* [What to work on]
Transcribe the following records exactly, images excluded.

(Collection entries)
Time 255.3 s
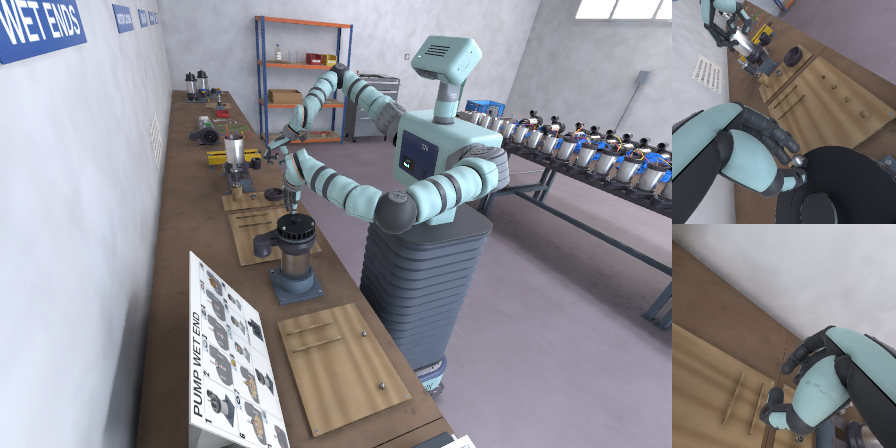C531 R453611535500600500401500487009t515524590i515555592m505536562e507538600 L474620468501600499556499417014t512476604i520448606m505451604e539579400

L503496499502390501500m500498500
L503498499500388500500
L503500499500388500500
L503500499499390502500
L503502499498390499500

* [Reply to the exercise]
Time 255.3 s
C531 R453611535500600500401500487009t515524590i515555592m505536562e507538600 L474620468501600499556499417014t512476604i520448606m505451604e539579400

L503496499502390501500m500498500
L503498499500388500500
L503500499500388500500
L503500499499390502500
L503502499498390499500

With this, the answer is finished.